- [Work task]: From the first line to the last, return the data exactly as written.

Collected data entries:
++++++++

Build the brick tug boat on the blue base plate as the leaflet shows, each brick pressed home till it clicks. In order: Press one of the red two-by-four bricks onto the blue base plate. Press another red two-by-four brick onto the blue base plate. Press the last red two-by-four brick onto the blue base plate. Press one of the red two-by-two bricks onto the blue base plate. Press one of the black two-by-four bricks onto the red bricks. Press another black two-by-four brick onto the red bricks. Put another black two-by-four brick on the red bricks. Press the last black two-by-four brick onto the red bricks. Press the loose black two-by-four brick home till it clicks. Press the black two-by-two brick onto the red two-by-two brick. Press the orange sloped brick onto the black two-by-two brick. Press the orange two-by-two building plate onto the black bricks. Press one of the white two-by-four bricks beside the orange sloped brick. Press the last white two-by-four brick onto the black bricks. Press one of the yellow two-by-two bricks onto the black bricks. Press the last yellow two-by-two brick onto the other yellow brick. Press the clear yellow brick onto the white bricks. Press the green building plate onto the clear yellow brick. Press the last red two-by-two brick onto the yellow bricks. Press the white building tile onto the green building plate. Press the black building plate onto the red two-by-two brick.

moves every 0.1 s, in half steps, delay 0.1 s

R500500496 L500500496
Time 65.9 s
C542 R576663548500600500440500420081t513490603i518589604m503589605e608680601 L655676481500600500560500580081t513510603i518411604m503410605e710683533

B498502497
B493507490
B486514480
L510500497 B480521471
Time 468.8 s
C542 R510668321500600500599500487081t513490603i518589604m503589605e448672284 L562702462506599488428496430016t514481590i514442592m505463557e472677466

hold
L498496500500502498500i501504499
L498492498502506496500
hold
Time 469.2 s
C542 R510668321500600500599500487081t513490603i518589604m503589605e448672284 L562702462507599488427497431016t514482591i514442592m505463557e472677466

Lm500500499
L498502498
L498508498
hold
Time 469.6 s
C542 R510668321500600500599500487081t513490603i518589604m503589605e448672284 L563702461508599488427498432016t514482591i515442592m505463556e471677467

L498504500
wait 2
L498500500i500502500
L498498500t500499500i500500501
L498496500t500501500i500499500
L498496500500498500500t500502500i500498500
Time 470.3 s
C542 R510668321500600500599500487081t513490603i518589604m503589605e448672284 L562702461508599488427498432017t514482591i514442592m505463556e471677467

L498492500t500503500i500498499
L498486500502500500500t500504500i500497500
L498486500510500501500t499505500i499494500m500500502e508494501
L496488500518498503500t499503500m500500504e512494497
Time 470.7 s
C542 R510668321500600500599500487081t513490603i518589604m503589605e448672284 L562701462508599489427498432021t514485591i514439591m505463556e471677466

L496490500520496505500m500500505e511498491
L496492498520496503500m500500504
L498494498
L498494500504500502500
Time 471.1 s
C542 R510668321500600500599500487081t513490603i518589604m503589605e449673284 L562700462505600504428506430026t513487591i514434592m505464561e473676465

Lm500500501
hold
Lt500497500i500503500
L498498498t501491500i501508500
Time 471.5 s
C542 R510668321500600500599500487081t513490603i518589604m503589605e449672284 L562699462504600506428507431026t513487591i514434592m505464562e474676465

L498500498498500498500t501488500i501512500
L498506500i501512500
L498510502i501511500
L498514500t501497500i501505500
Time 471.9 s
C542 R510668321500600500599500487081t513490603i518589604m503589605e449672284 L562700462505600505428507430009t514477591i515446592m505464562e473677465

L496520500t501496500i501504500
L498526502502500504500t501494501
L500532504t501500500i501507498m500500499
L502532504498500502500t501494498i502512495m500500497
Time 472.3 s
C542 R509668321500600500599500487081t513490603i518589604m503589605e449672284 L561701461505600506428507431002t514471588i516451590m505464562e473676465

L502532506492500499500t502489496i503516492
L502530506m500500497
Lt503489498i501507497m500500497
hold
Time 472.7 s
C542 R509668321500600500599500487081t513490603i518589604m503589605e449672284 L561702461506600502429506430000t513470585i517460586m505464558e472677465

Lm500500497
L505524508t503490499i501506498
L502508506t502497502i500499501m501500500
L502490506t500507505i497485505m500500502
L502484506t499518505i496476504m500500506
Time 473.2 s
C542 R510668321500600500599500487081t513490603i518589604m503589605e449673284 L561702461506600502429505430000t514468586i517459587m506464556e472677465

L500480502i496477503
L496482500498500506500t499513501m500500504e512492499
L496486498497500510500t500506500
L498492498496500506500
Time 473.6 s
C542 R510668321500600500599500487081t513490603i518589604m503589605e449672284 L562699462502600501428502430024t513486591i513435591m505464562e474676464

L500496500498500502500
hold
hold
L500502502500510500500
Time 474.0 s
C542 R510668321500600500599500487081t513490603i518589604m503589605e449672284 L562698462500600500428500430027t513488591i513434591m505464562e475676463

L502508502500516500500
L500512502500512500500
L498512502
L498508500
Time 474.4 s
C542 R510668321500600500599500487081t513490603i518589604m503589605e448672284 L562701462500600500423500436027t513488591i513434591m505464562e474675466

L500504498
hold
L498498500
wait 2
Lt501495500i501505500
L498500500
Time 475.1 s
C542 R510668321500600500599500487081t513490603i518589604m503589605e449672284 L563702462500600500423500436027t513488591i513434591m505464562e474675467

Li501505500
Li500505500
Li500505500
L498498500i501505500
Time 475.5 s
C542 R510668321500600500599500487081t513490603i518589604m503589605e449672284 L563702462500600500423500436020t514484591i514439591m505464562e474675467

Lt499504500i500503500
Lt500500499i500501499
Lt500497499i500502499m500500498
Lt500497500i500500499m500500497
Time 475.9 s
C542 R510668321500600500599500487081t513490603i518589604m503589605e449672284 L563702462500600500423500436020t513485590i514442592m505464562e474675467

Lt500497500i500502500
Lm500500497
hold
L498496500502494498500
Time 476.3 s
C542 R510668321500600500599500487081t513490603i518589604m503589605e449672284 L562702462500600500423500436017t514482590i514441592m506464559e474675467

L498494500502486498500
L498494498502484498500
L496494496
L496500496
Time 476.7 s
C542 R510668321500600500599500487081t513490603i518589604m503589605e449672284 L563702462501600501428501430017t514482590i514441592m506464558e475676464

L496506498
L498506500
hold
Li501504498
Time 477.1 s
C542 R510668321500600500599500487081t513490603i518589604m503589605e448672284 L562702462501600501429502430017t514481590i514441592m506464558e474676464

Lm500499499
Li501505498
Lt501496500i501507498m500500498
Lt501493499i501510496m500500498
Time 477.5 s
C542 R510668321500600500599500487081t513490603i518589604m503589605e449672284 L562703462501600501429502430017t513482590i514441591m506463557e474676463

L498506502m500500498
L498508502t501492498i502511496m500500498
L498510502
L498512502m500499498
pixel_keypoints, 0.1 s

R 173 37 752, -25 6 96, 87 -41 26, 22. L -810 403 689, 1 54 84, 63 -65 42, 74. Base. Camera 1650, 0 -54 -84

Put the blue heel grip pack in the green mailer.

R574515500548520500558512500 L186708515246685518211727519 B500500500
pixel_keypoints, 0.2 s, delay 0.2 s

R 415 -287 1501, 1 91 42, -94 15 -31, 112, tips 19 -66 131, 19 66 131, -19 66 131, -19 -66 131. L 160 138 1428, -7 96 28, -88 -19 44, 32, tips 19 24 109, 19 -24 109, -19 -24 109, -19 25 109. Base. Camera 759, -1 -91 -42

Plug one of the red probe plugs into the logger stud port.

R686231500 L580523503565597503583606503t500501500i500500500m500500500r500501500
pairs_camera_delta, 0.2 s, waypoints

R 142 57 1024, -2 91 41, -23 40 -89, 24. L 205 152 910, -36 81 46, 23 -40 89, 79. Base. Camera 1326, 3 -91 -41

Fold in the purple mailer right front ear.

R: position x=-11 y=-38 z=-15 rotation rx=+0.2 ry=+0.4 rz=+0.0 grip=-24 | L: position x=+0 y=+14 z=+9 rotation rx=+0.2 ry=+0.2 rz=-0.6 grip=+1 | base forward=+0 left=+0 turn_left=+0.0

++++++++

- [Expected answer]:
Build the brick tug boat on the blue base plate as the leaflet shows, each brick pressed home till it clicks. In order: Press one of the red two-by-four bricks onto the blue base plate. Press another red two-by-four brick onto the blue base plate. Press the last red two-by-four brick onto the blue base plate. Press one of the red two-by-two bricks onto the blue base plate. Press one of the black two-by-four bricks onto the red bricks. Press another black two-by-four brick onto the red bricks. Put another black two-by-four brick on the red bricks. Press the last black two-by-four brick onto the red bricks. Press the loose black two-by-four brick home till it clicks. Press the black two-by-two brick onto the red two-by-two brick. Press the orange sloped brick onto the black two-by-two brick. Press the orange two-by-two building plate onto the black bricks. Press one of the white two-by-four bricks beside the orange sloped brick. Press the last white two-by-four brick onto the black bricks. Press one of the yellow two-by-two bricks onto the black bricks. Press the last yellow two-by-two brick onto the other yellow brick. Press the clear yellow brick onto the white bricks. Press the green building plate onto the clear yellow brick. Press the last red two-by-two brick onto the yellow bricks. Press the white building tile onto the green building plate. Press the black building plate onto the red two-by-two brick.

moves every 0.1 s, in half steps, delay 0.1 s

R500500496 L500500496
Time 65.9 s
C542 R576663548500600500440500420081t513490603i518589604m503589605e608680601 L655676481500600500560500580081t513510603i518411604m503410605e710683533

B498502497
B493507490
B486514480
L510500497 B480521471
Time 468.8 s
C542 R510668321500600500599500487081t513490603i518589604m503589605e448672284 L562702462506599488428496430016t514481590i514442592m505463557e472677466

hold
L498496500500502498500i501504499
L498492498502506496500
hold
Time 469.2 s
C542 R510668321500600500599500487081t513490603i518589604m503589605e448672284 L562702462507599488427497431016t514482591i514442592m505463557e472677466

Lm500500499
L498502498
L498508498
hold
Time 469.6 s
C542 R510668321500600500599500487081t513490603i518589604m503589605e448672284 L563702461508599488427498432016t514482591i515442592m505463556e471677467

L498504500
wait 2
L498500500i500502500
L498498500t500499500i500500501
L498496500t500501500i500499500
L498496500500498500500t500502500i500498500
Time 470.3 s
C542 R510668321500600500599500487081t513490603i518589604m503589605e448672284 L562702461508599488427498432017t514482591i514442592m505463556e471677467

L498492500t500503500i500498499
L498486500502500500500t500504500i500497500
L498486500510500501500t499505500i499494500m500500502e508494501
L496488500518498503500t499503500m500500504e512494497
Time 470.7 s
C542 R510668321500600500599500487081t513490603i518589604m503589605e448672284 L562701462508599489427498432021t514485591i514439591m505463556e471677466

L496490500520496505500m500500505e511498491
L496492498520496503500m500500504
L498494498
L498494500504500502500
Time 471.1 s
C542 R510668321500600500599500487081t513490603i518589604m503589605e449673284 L562700462505600504428506430026t513487591i514434592m505464561e473676465

Lm500500501
hold
Lt500497500i500503500
L498498498t501491500i501508500
Time 471.5 s
C542 R510668321500600500599500487081t513490603i518589604m503589605e449672284 L562699462504600506428507431026t513487591i514434592m505464562e474676465

L498500498498500498500t501488500i501512500
L498506500i501512500
L498510502i501511500
L498514500t501497500i501505500
Time 471.9 s
C542 R510668321500600500599500487081t513490603i518589604m503589605e449672284 L562700462505600505428507430009t514477591i515446592m505464562e473677465

L496520500t501496500i501504500
L498526502502500504500t501494501
L500532504t501500500i501507498m500500499
L502532504498500502500t501494498i502512495m500500497
Time 472.3 s
C542 R509668321500600500599500487081t513490603i518589604m503589605e449672284 L561701461505600506428507431002t514471588i516451590m505464562e473676465

L502532506492500499500t502489496i503516492
L502530506m500500497
Lt503489498i501507497m500500497
hold
Time 472.7 s
C542 R509668321500600500599500487081t513490603i518589604m503589605e449672284 L561702461506600502429506430000t513470585i517460586m505464558e472677465

Lm500500497
L505524508t503490499i501506498
L502508506t502497502i500499501m501500500
L502490506t500507505i497485505m500500502
L502484506t499518505i496476504m500500506
Time 473.2 s
C542 R510668321500600500599500487081t513490603i518589604m503589605e449673284 L561702461506600502429505430000t514468586i517459587m506464556e472677465

L500480502i496477503
L496482500498500506500t499513501m500500504e512492499
L496486498497500510500t500506500
L498492498496500506500
Time 473.6 s
C542 R510668321500600500599500487081t513490603i518589604m503589605e449672284 L562699462502600501428502430024t513486591i513435591m505464562e474676464

L500496500498500502500
hold
hold
L500502502500510500500
Time 474.0 s
C542 R510668321500600500599500487081t513490603i518589604m503589605e449672284 L562698462500600500428500430027t513488591i513434591m505464562e475676463

L502508502500516500500
L500512502500512500500
L498512502
L498508500
Time 474.4 s
C542 R510668321500600500599500487081t513490603i518589604m503589605e448672284 L562701462500600500423500436027t513488591i513434591m505464562e474675466

L500504498
hold
L498498500
wait 2
Lt501495500i501505500
L498500500
Time 475.1 s
C542 R510668321500600500599500487081t513490603i518589604m503589605e449672284 L563702462500600500423500436027t513488591i513434591m505464562e474675467

Li501505500
Li500505500
Li500505500
L498498500i501505500
Time 475.5 s
C542 R510668321500600500599500487081t513490603i518589604m503589605e449672284 L563702462500600500423500436020t514484591i514439591m505464562e474675467

Lt499504500i500503500
Lt500500499i500501499
Lt500497499i500502499m500500498
Lt500497500i500500499m500500497
Time 475.9 s
C542 R510668321500600500599500487081t513490603i518589604m503589605e449672284 L563702462500600500423500436020t513485590i514442592m505464562e474675467

Lt500497500i500502500
Lm500500497
hold
L498496500502494498500
Time 476.3 s
C542 R510668321500600500599500487081t513490603i518589604m503589605e449672284 L562702462500600500423500436017t514482590i514441592m506464559e474675467

L498494500502486498500
L498494498502484498500
L496494496
L496500496
Time 476.7 s
C542 R510668321500600500599500487081t513490603i518589604m503589605e449672284 L563702462501600501428501430017t514482590i514441592m506464558e475676464

L496506498
L498506500
hold
Li501504498
Time 477.1 s
C542 R510668321500600500599500487081t513490603i518589604m503589605e448672284 L562702462501600501429502430017t514481590i514441592m506464558e474676464

Lm500499499
Li501505498
Lt501496500i501507498m500500498
Lt501493499i501510496m500500498
Time 477.5 s
C542 R510668321500600500599500487081t513490603i518589604m503589605e449672284 L562703462501600501429502430017t513482590i514441591m506463557e474676463

L498506502m500500498
L498508502t501492498i502511496m500500498
L498510502
L498512502m500499498
pixel_keypoints, 0.1 s

R 173 37 752, -25 6 96, 87 -41 26, 22. L -810 403 689, 1 54 84, 63 -65 42, 74. Base. Camera 1650, 0 -54 -84

Put the blue heel grip pack in the green mailer.

R574515500548520500558512500 L186708515246685518211727519 B500500500
pixel_keypoints, 0.2 s, delay 0.2 s

R 415 -287 1501, 1 91 42, -94 15 -31, 112, tips 19 -66 131, 19 66 131, -19 66 131, -19 -66 131. L 160 138 1428, -7 96 28, -88 -19 44, 32, tips 19 24 109, 19 -24 109, -19 -24 109, -19 25 109. Base. Camera 759, -1 -91 -42

Plug one of the red probe plugs into the logger stud port.

R686231500 L580523503565597503583606503t500501500i500500500m500500500r500501500
pairs_camera_delta, 0.2 s, waypoints

R 142 57 1024, -2 91 41, -23 40 -89, 24. L 205 152 910, -36 81 46, 23 -40 89, 79. Base. Camera 1326, 3 -91 -41

Fold in the purple mailer right front ear.

R: position x=-11 y=-38 z=-15 rotation rx=+0.2 ry=+0.4 rz=+0.0 grip=-24 | L: position x=+0 y=+14 z=+9 rotation rx=+0.2 ry=+0.2 rz=-0.6 grip=+1 | base forward=+0 left=+0 turn_left=+0.0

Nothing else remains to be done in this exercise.